Get a handle on the price of the Epi Pen. a potentially life saving application. Was 100 dollars now over 500. That is a crime. Peace R.L.

Sun, 08/13/2017 - 8:59am

Of course many people will want you to have the drug, because it is paid for with OPM (Other People's Money). Just how much can OPM support, or are OP willing to increase their taxes. Big article this morning in a Bridge sister publication, the Detroit Free Press, how, in the next 4 years Michigan will be facing huge decisions on how to cope with a 20% to, as some extremists suggest, will be a 50% cut in the State general fund budget. How does one balance the cost and needs of many vs. the extreme cost of a few in balancing whether to spend the limited amount of money available on potholes or drugs. After all, every dollar the state has comes from the pockets of its residents.

Kristen Milefchik
Sun, 08/13/2017 - 6:00pm

Yes, but not just Michigan taxpayers. Federal funds pay for a lot of Medicaid covered care like home and community based care because federal dollars match state dollars. I get it still comes out of taxes and some may not think that is fair, but I don't think it's fair for people who didn't ask to be born with progressive, muscle wasting diseases get punished for it either... Perhaps tax reform that doesn't allow there to be such a monstrously huge gap between the top earners of wealthy corporations and their lowly workers who break their backs working 40+ hours a week and are still living under the poverty line would help? There's enough wealth to go around...it's just all concentrated in a miniscule percentage of the population's hands and not enough of them want to share. Some do though, and are even willing to admit that the way things are being done now is not right - https://www.change.org/p/congress-not-one-penny-in-tax-cuts-for-milliona...

Jen O
Sun, 08/13/2017 - 5:05pm

Hello Ms. Milefchik. I have sent you a PM, on your FB page.

Sun, 08/13/2017 - 10:31pm

The problem is one of relative choices. Can we do more good with a dollar (or a half a million) , spent in one way or spent in another. What choices save more lives, Spinraza or the state spending on some other medical treatment. Does the fact that something can be treated automatically mean it should be? But these are our dilemmas, Good luck.

Carl Ver Beek
Mon, 08/14/2017 - 9:10am

Those administering Medicaid benefits have an unenviable responsibility to balance the interests of competing values. This payment would reduce the amount remaining in the Medicaid budget for other benefits. The General Fund in Michigan is not a blank check. I understand why she wants it, but government cannot be expected to give everybody what they want. A single payer program would face the same dilemma.

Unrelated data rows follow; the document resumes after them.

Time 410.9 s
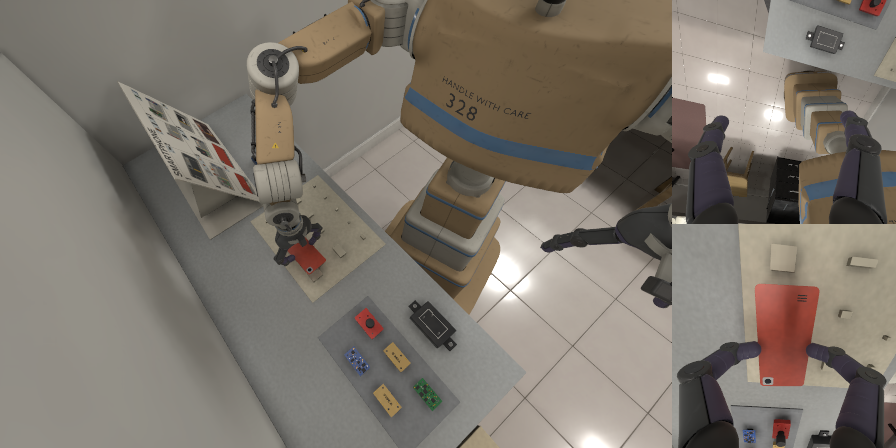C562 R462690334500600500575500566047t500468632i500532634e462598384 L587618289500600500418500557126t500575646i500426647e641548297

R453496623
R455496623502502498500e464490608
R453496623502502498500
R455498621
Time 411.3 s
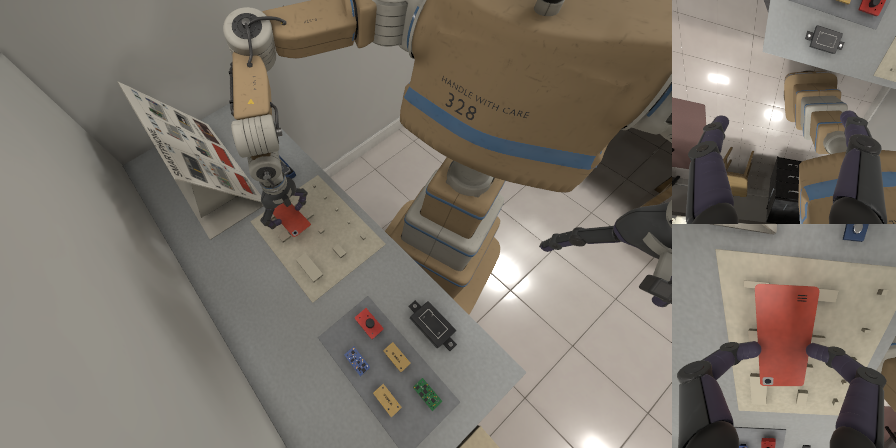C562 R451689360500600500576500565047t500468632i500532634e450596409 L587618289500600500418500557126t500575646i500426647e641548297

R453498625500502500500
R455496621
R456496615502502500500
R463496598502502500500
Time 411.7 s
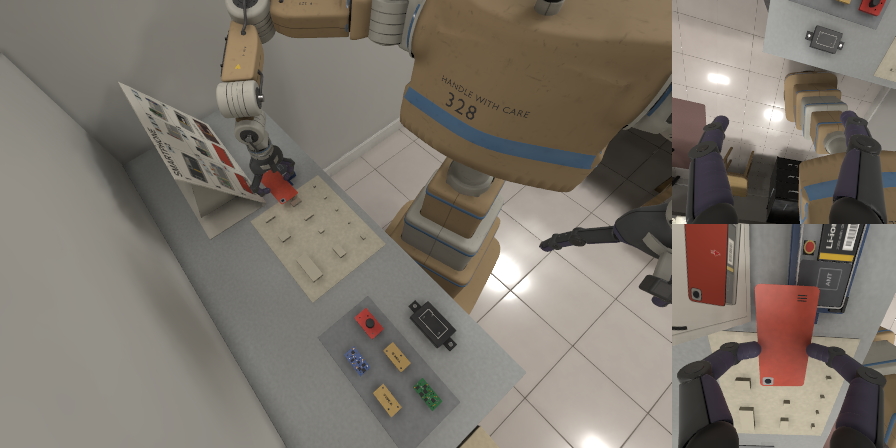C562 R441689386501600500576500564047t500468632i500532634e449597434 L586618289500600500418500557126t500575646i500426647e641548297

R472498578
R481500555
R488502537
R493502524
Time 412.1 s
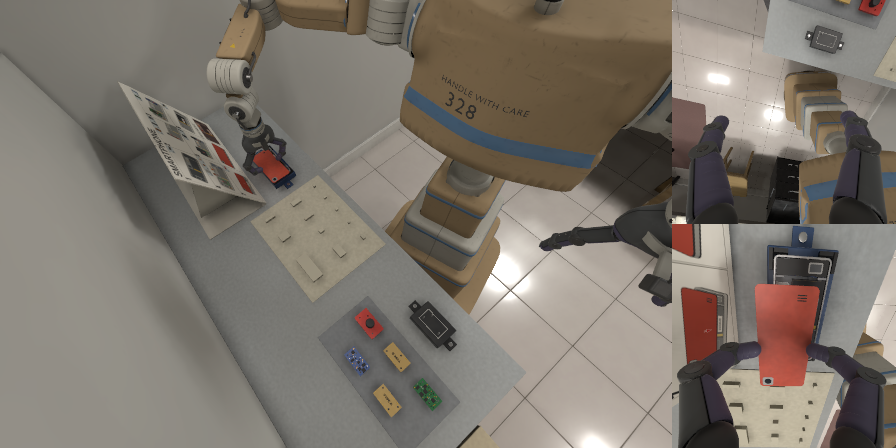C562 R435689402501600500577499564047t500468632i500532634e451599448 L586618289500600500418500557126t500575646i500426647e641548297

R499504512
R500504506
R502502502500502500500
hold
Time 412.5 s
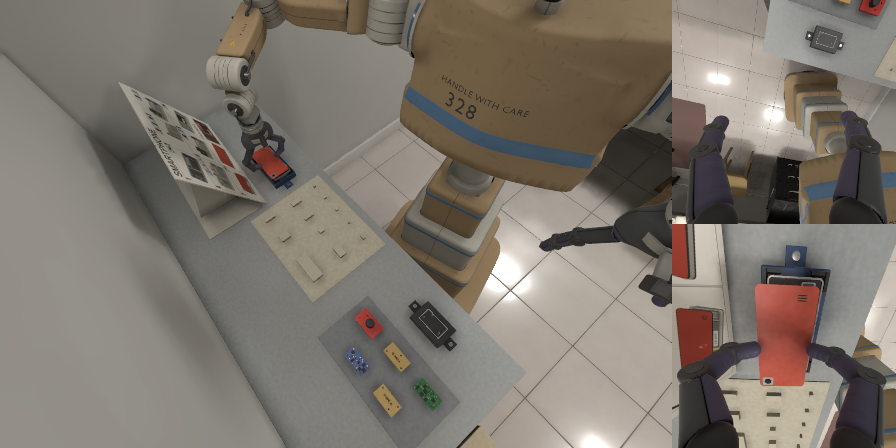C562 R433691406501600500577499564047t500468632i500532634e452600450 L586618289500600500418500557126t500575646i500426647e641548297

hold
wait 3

We need to prioritize the Medicaid benefits ( and the budget) based on clinical effectiveness and cost effectiveness as Oregon has done for 25 years.

Tue, 08/15/2017 - 9:02am

If anyone's curious about how countries with single-payer systems balance between exorbitant prices and access for treatment, they have organizations that determine how much a drug is actually worth, and refuse to pay more than that for it. Attempts to do the same in the United States are rudimentary at best.


The US's system is that people with will lobby to have their insurers pay whatever the manufacturers ask, insurance gets gradually more expensive, and more and more people can't get access to the drugs they need.